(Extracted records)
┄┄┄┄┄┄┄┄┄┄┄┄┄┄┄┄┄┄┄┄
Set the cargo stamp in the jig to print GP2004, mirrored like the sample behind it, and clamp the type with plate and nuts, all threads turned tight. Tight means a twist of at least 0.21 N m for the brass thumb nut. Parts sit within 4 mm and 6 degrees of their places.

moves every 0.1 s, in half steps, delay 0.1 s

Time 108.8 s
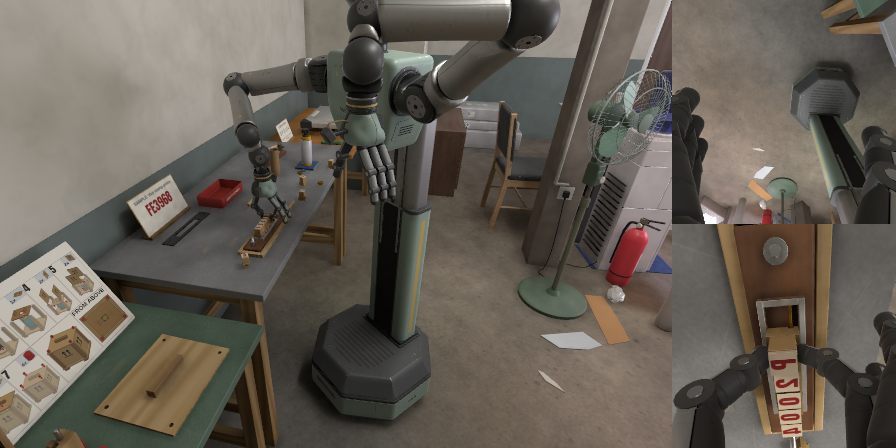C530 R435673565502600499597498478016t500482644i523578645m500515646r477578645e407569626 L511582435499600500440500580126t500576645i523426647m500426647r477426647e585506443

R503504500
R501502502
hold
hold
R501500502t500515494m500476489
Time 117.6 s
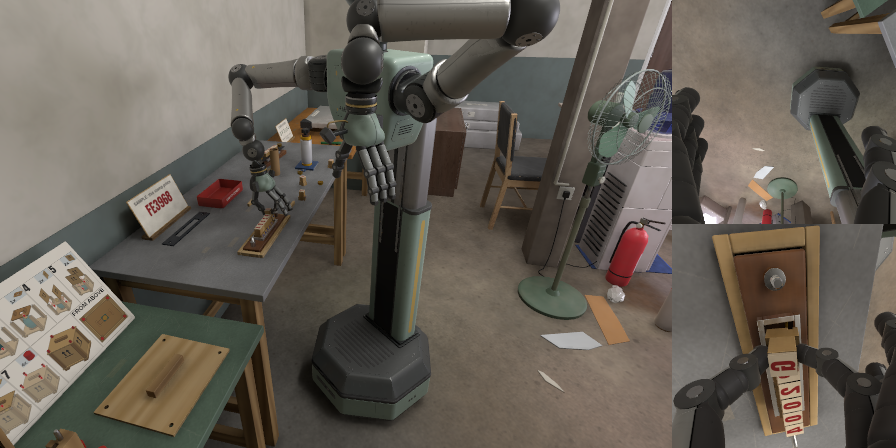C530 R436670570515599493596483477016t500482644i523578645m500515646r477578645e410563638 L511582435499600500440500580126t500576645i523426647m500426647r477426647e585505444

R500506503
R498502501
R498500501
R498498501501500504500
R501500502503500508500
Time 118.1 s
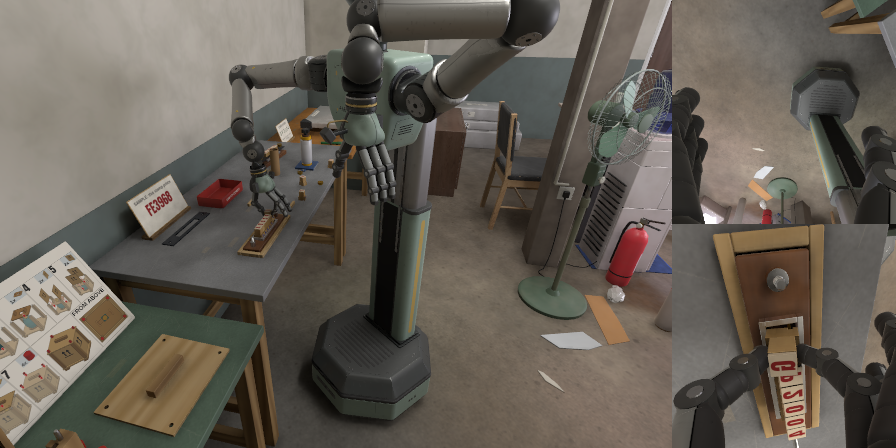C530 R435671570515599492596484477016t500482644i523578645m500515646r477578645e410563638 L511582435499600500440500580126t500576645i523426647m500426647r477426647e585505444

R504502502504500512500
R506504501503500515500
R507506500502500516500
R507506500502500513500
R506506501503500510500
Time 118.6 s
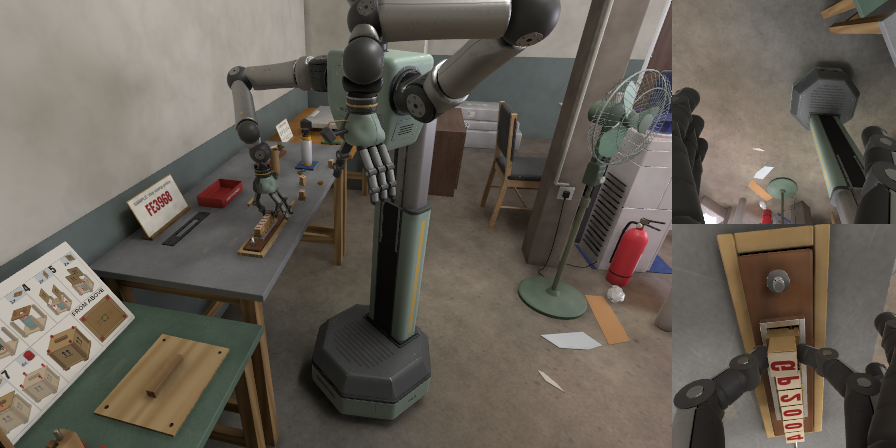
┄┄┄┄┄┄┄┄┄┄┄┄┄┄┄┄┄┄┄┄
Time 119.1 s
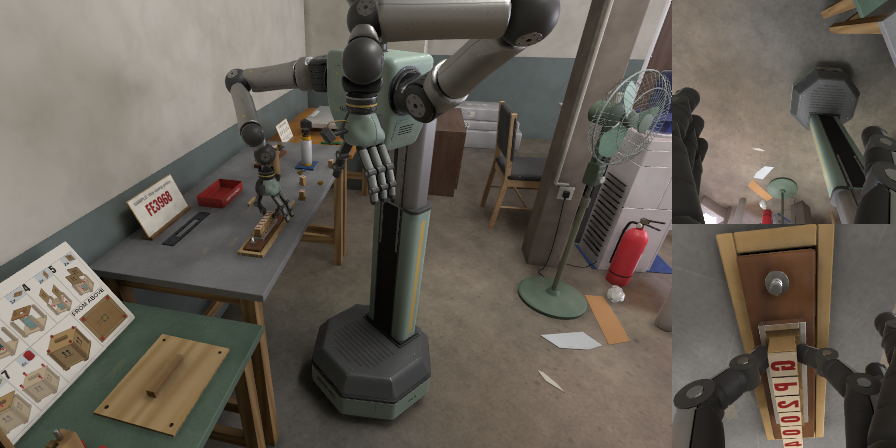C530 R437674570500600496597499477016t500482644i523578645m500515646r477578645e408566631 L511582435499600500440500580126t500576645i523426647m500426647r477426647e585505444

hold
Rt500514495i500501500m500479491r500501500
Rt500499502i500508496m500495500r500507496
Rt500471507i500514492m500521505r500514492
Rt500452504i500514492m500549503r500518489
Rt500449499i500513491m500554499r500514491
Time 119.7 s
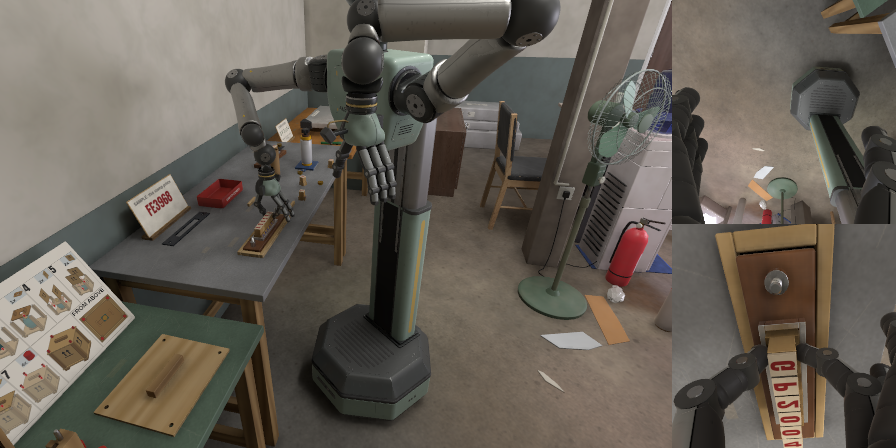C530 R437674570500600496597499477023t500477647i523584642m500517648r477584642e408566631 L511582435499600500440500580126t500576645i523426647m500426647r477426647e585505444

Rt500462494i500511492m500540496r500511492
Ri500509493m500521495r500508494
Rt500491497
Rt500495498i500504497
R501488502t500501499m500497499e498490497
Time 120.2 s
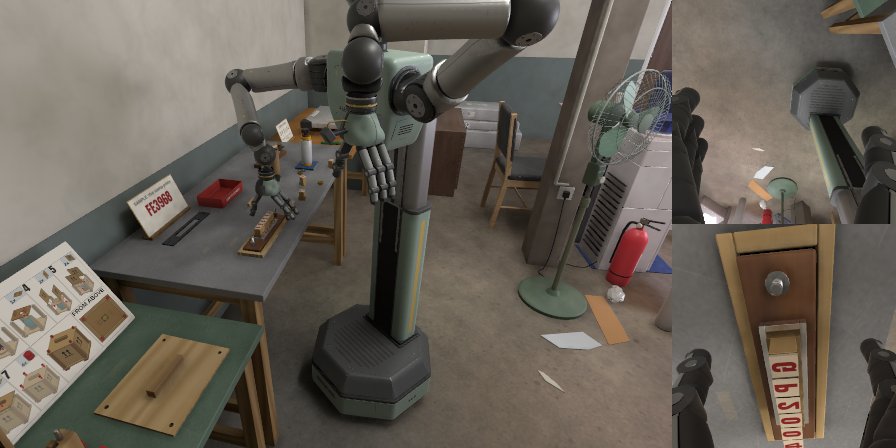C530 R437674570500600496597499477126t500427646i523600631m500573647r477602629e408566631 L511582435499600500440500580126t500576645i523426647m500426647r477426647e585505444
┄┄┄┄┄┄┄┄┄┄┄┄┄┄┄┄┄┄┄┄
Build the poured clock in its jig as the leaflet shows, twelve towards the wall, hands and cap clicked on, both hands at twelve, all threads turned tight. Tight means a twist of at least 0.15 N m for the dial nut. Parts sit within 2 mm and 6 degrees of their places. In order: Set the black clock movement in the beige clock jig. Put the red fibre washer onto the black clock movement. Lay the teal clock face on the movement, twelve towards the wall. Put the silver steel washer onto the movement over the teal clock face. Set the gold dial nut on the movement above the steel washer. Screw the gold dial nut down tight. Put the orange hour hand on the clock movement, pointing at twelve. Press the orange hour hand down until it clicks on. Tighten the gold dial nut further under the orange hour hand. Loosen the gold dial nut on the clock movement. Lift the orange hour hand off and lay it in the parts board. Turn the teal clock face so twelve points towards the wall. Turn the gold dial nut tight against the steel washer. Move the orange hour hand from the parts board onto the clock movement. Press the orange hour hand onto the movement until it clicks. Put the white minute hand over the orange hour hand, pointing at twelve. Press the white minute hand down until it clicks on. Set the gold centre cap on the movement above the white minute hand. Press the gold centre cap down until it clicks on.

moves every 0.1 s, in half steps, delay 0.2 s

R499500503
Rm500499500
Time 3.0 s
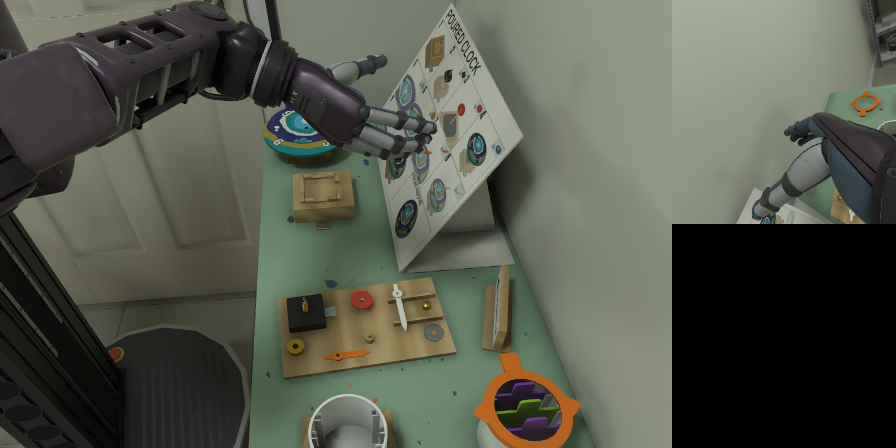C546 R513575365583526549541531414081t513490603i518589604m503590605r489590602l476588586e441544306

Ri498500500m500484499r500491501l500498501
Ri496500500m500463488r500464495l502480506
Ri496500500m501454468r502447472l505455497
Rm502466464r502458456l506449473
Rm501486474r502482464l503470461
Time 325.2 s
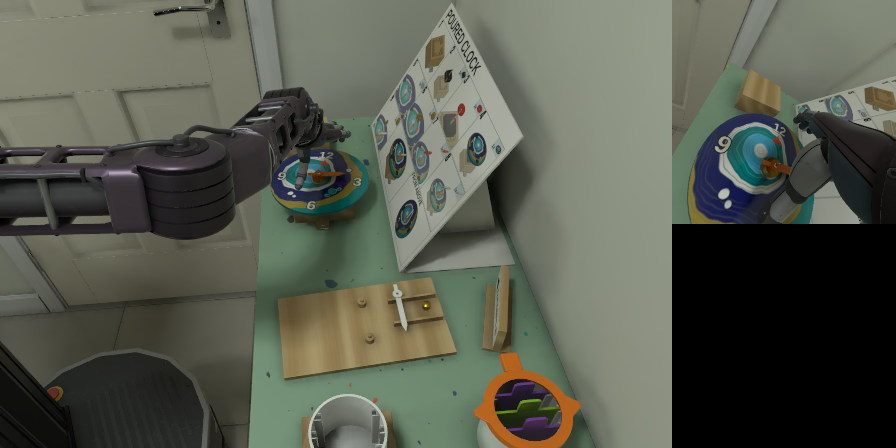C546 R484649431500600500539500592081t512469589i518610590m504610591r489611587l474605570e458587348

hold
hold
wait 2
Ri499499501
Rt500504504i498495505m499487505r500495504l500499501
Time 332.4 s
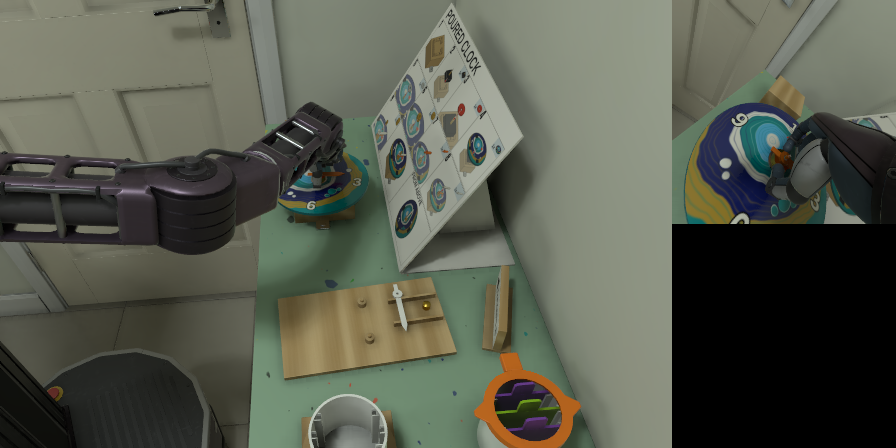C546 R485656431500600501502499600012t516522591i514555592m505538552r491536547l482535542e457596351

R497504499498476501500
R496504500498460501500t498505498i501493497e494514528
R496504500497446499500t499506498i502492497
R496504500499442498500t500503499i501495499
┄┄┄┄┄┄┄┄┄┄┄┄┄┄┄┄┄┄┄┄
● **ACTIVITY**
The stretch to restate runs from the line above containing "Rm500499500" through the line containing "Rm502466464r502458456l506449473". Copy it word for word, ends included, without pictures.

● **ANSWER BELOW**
Rm500499500
Time 3.0 s
C546 R513575365583526549541531414081t513490603i518589604m503590605r489590602l476588586e441544306

Ri498500500m500484499r500491501l500498501
Ri496500500m500463488r500464495l502480506
Ri496500500m501454468r502447472l505455497
Rm502466464r502458456l506449473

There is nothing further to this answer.